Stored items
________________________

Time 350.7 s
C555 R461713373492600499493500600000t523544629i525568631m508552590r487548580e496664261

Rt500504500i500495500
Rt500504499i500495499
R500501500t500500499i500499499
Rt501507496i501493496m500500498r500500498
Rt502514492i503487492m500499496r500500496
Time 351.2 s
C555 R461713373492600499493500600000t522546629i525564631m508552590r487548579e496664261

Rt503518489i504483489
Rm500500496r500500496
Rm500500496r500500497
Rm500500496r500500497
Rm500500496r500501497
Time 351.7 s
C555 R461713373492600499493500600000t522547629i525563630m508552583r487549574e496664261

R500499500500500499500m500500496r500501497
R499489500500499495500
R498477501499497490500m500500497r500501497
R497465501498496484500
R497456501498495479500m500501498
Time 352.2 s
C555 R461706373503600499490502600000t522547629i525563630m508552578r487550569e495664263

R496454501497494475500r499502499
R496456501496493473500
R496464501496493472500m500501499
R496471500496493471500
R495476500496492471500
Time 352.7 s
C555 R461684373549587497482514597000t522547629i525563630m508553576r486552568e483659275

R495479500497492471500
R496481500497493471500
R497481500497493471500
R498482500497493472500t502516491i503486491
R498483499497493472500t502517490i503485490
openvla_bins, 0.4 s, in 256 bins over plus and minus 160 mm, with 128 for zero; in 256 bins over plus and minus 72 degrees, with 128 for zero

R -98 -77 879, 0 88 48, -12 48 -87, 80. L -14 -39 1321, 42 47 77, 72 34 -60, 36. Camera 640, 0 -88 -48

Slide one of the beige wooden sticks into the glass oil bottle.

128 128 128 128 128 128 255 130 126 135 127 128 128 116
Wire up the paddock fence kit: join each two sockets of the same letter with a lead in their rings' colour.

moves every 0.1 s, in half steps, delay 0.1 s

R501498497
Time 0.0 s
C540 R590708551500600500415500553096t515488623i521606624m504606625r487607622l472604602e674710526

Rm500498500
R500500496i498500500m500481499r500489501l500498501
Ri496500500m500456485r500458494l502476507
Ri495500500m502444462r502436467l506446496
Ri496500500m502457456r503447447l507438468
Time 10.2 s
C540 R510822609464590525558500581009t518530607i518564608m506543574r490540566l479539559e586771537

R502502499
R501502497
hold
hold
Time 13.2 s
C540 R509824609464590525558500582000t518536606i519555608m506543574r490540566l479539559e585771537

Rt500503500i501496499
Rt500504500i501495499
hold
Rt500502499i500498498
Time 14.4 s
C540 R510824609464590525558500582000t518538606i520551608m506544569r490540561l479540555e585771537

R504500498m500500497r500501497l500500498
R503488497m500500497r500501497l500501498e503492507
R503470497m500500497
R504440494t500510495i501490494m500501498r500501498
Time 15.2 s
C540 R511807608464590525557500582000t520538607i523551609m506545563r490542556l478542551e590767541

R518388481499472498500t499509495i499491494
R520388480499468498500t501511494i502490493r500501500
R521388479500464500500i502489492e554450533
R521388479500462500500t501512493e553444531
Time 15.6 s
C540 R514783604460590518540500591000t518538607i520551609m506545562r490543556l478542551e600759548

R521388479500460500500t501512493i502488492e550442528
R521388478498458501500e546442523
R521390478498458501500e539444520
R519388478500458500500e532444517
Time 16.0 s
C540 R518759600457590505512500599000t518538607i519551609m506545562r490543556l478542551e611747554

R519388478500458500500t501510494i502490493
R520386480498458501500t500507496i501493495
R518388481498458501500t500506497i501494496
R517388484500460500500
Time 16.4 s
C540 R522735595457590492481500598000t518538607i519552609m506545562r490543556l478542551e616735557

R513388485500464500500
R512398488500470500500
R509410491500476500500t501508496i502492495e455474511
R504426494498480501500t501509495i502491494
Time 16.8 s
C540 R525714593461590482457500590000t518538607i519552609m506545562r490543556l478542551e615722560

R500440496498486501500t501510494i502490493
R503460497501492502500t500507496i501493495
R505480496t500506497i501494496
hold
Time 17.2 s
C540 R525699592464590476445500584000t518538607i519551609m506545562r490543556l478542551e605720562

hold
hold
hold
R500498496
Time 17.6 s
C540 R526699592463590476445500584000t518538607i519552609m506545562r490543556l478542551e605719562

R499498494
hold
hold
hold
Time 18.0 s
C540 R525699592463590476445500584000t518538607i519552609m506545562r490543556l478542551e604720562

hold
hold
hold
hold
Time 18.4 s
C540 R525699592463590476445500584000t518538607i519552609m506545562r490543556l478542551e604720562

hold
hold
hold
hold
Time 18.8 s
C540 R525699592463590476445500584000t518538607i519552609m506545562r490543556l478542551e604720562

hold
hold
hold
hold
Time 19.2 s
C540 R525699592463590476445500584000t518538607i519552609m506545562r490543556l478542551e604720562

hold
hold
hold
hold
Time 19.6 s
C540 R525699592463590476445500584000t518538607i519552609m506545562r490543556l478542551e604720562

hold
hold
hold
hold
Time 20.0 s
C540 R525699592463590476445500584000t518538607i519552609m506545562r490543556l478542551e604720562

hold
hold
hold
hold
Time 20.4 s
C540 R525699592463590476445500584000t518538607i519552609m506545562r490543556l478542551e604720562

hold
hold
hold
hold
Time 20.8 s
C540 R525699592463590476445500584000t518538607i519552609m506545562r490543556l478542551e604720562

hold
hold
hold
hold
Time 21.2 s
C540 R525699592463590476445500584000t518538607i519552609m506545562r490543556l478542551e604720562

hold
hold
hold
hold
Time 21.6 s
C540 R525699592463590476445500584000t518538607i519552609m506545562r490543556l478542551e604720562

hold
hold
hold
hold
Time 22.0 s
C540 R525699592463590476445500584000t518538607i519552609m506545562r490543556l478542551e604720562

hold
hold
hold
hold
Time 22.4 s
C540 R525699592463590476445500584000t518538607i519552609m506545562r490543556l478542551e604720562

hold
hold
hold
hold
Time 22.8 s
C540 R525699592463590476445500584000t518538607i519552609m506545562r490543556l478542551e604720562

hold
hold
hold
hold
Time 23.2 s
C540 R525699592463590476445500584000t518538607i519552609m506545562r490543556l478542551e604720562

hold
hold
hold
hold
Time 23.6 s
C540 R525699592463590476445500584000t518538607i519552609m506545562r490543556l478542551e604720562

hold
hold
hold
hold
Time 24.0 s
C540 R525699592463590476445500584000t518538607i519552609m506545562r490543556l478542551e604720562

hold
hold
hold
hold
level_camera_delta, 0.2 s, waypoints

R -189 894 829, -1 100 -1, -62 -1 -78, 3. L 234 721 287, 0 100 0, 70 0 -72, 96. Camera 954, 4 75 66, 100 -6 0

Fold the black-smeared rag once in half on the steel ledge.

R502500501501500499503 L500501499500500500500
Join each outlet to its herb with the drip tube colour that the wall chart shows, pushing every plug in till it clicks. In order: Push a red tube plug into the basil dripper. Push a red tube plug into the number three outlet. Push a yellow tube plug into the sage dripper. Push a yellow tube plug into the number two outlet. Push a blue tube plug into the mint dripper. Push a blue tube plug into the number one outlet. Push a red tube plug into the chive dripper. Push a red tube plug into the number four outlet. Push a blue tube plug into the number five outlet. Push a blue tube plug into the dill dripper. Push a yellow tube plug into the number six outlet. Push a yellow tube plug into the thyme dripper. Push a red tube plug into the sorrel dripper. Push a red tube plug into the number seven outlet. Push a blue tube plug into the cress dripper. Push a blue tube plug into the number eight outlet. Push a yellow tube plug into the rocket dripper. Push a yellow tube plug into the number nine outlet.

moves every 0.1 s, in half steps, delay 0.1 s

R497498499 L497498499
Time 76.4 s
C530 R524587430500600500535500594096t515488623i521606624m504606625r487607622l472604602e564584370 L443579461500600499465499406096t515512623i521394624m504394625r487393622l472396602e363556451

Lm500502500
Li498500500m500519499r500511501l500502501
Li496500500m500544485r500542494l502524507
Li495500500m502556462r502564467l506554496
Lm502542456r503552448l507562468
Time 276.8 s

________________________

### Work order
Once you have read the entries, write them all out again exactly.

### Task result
Time 350.7 s
C555 R461713373492600499493500600000t523544629i525568631m508552590r487548580e496664261

Rt500504500i500495500
Rt500504499i500495499
R500501500t500500499i500499499
Rt501507496i501493496m500500498r500500498
Rt502514492i503487492m500499496r500500496
Time 351.2 s
C555 R461713373492600499493500600000t522546629i525564631m508552590r487548579e496664261

Rt503518489i504483489
Rm500500496r500500496
Rm500500496r500500497
Rm500500496r500500497
Rm500500496r500501497
Time 351.7 s
C555 R461713373492600499493500600000t522547629i525563630m508552583r487549574e496664261

R500499500500500499500m500500496r500501497
R499489500500499495500
R498477501499497490500m500500497r500501497
R497465501498496484500
R497456501498495479500m500501498
Time 352.2 s
C555 R461706373503600499490502600000t522547629i525563630m508552578r487550569e495664263

R496454501497494475500r499502499
R496456501496493473500
R496464501496493472500m500501499
R496471500496493471500
R495476500496492471500
Time 352.7 s
C555 R461684373549587497482514597000t522547629i525563630m508553576r486552568e483659275

R495479500497492471500
R496481500497493471500
R497481500497493471500
R498482500497493472500t502516491i503486491
R498483499497493472500t502517490i503485490
openvla_bins, 0.4 s, in 256 bins over plus and minus 160 mm, with 128 for zero; in 256 bins over plus and minus 72 degrees, with 128 for zero

R -98 -77 879, 0 88 48, -12 48 -87, 80. L -14 -39 1321, 42 47 77, 72 34 -60, 36. Camera 640, 0 -88 -48

Slide one of the beige wooden sticks into the glass oil bottle.

128 128 128 128 128 128 255 130 126 135 127 128 128 116
Wire up the paddock fence kit: join each two sockets of the same letter with a lead in their rings' colour.

moves every 0.1 s, in half steps, delay 0.1 s

R501498497
Time 0.0 s
C540 R590708551500600500415500553096t515488623i521606624m504606625r487607622l472604602e674710526

Rm500498500
R500500496i498500500m500481499r500489501l500498501
Ri496500500m500456485r500458494l502476507
Ri495500500m502444462r502436467l506446496
Ri496500500m502457456r503447447l507438468
Time 10.2 s
C540 R510822609464590525558500581009t518530607i518564608m506543574r490540566l479539559e586771537

R502502499
R501502497
hold
hold
Time 13.2 s
C540 R509824609464590525558500582000t518536606i519555608m506543574r490540566l479539559e585771537

Rt500503500i501496499
Rt500504500i501495499
hold
Rt500502499i500498498
Time 14.4 s
C540 R510824609464590525558500582000t518538606i520551608m506544569r490540561l479540555e585771537

R504500498m500500497r500501497l500500498
R503488497m500500497r500501497l500501498e503492507
R503470497m500500497
R504440494t500510495i501490494m500501498r500501498
Time 15.2 s
C540 R511807608464590525557500582000t520538607i523551609m506545563r490542556l478542551e590767541

R518388481499472498500t499509495i499491494
R520388480499468498500t501511494i502490493r500501500
R521388479500464500500i502489492e554450533
R521388479500462500500t501512493e553444531
Time 15.6 s
C540 R514783604460590518540500591000t518538607i520551609m506545562r490543556l478542551e600759548

R521388479500460500500t501512493i502488492e550442528
R521388478498458501500e546442523
R521390478498458501500e539444520
R519388478500458500500e532444517
Time 16.0 s
C540 R518759600457590505512500599000t518538607i519551609m506545562r490543556l478542551e611747554

R519388478500458500500t501510494i502490493
R520386480498458501500t500507496i501493495
R518388481498458501500t500506497i501494496
R517388484500460500500
Time 16.4 s
C540 R522735595457590492481500598000t518538607i519552609m506545562r490543556l478542551e616735557

R513388485500464500500
R512398488500470500500
R509410491500476500500t501508496i502492495e455474511
R504426494498480501500t501509495i502491494
Time 16.8 s
C540 R525714593461590482457500590000t518538607i519552609m506545562r490543556l478542551e615722560

R500440496498486501500t501510494i502490493
R503460497501492502500t500507496i501493495
R505480496t500506497i501494496
hold
Time 17.2 s
C540 R525699592464590476445500584000t518538607i519551609m506545562r490543556l478542551e605720562

hold
hold
hold
R500498496
Time 17.6 s
C540 R526699592463590476445500584000t518538607i519552609m506545562r490543556l478542551e605719562

R499498494
hold
hold
hold
Time 18.0 s
C540 R525699592463590476445500584000t518538607i519552609m506545562r490543556l478542551e604720562

hold
hold
hold
hold
Time 18.4 s
C540 R525699592463590476445500584000t518538607i519552609m506545562r490543556l478542551e604720562

hold
hold
hold
hold
Time 18.8 s
C540 R525699592463590476445500584000t518538607i519552609m506545562r490543556l478542551e604720562

hold
hold
hold
hold
Time 19.2 s
C540 R525699592463590476445500584000t518538607i519552609m506545562r490543556l478542551e604720562

hold
hold
hold
hold
Time 19.6 s
C540 R525699592463590476445500584000t518538607i519552609m506545562r490543556l478542551e604720562

hold
hold
hold
hold
Time 20.0 s
C540 R525699592463590476445500584000t518538607i519552609m506545562r490543556l478542551e604720562

hold
hold
hold
hold
Time 20.4 s
C540 R525699592463590476445500584000t518538607i519552609m506545562r490543556l478542551e604720562

hold
hold
hold
hold
Time 20.8 s
C540 R525699592463590476445500584000t518538607i519552609m506545562r490543556l478542551e604720562

hold
hold
hold
hold
Time 21.2 s
C540 R525699592463590476445500584000t518538607i519552609m506545562r490543556l478542551e604720562

hold
hold
hold
hold
Time 21.6 s
C540 R525699592463590476445500584000t518538607i519552609m506545562r490543556l478542551e604720562

hold
hold
hold
hold
Time 22.0 s
C540 R525699592463590476445500584000t518538607i519552609m506545562r490543556l478542551e604720562

hold
hold
hold
hold
Time 22.4 s
C540 R525699592463590476445500584000t518538607i519552609m506545562r490543556l478542551e604720562

hold
hold
hold
hold
Time 22.8 s
C540 R525699592463590476445500584000t518538607i519552609m506545562r490543556l478542551e604720562

hold
hold
hold
hold
Time 23.2 s
C540 R525699592463590476445500584000t518538607i519552609m506545562r490543556l478542551e604720562

hold
hold
hold
hold
Time 23.6 s
C540 R525699592463590476445500584000t518538607i519552609m506545562r490543556l478542551e604720562

hold
hold
hold
hold
Time 24.0 s
C540 R525699592463590476445500584000t518538607i519552609m506545562r490543556l478542551e604720562

hold
hold
hold
hold
level_camera_delta, 0.2 s, waypoints

R -189 894 829, -1 100 -1, -62 -1 -78, 3. L 234 721 287, 0 100 0, 70 0 -72, 96. Camera 954, 4 75 66, 100 -6 0

Fold the black-smeared rag once in half on the steel ledge.

R502500501501500499503 L500501499500500500500
Join each outlet to its herb with the drip tube colour that the wall chart shows, pushing every plug in till it clicks. In order: Push a red tube plug into the basil dripper. Push a red tube plug into the number three outlet. Push a yellow tube plug into the sage dripper. Push a yellow tube plug into the number two outlet. Push a blue tube plug into the mint dripper. Push a blue tube plug into the number one outlet. Push a red tube plug into the chive dripper. Push a red tube plug into the number four outlet. Push a blue tube plug into the number five outlet. Push a blue tube plug into the dill dripper. Push a yellow tube plug into the number six outlet. Push a yellow tube plug into the thyme dripper. Push a red tube plug into the sorrel dripper. Push a red tube plug into the number seven outlet. Push a blue tube plug into the cress dripper. Push a blue tube plug into the number eight outlet. Push a yellow tube plug into the rocket dripper. Push a yellow tube plug into the number nine outlet.

moves every 0.1 s, in half steps, delay 0.1 s

R497498499 L497498499
Time 76.4 s
C530 R524587430500600500535500594096t515488623i521606624m504606625r487607622l472604602e564584370 L443579461500600499465499406096t515512623i521394624m504394625r487393622l472396602e363556451

Lm500502500
Li498500500m500519499r500511501l500502501
Li496500500m500544485r500542494l502524507
Li495500500m502556462r502564467l506554496
Lm502542456r503552448l507562468
Time 276.8 s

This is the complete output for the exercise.